Herbert “Wolf” Melgar, 56, a broadcaster who organized major Hispanic festivals in the Washington region and galvanized the Salvadoran diaspora to stay engaged in the future of their home country, died May 9 of complications from covid-19.

Melgar co-hosted the well-known weekly talk show Salvavisión, an Internet platform he used to discuss political and social affairs in his native El Salvador, reaching thousands of Spanish speaking homes in the region.

“He was a creative mind,” his colleague and co-host Alvaro Méndez said. “Loved music and films. He was most passionate when he was behind the mic.”

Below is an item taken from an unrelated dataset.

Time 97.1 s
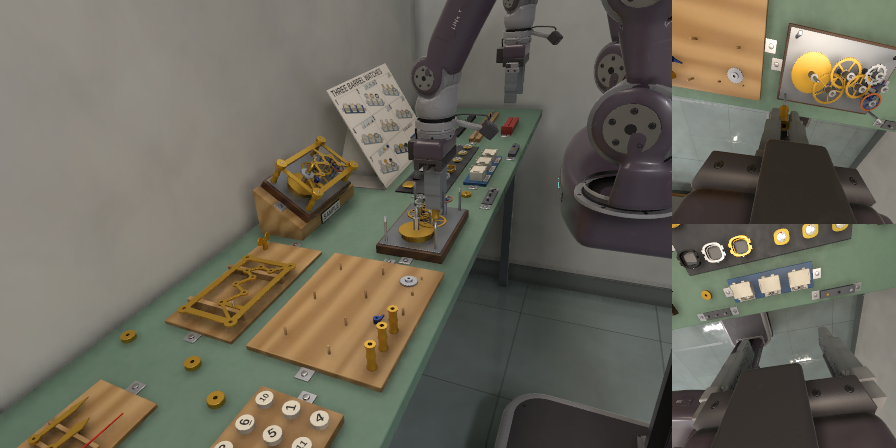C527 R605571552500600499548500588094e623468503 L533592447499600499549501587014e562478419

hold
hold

In every show broadcast on Facebook Live, Melgar would begin by acknowledging people listening, responding to questions and comments from followers and sending birthday wishes. Then he would turn to hours of discussion about politics in El Salvador and the country’s millennial President Nayib Bukele.

Melgar began his career as a sound engineer during a tumultuous political time in El Salvador. As a young man he traveled the country with an entourage of musicians, going from one town carnival to another, even at the peak of the decade-long civil war in the 1980s.

“He wanted to bring happiness to the most remote towns of the country during a time when it was super dangerous. They had to travel with large signs identifying themselves as musicians,” his younger brother Marvin Melgar recalls.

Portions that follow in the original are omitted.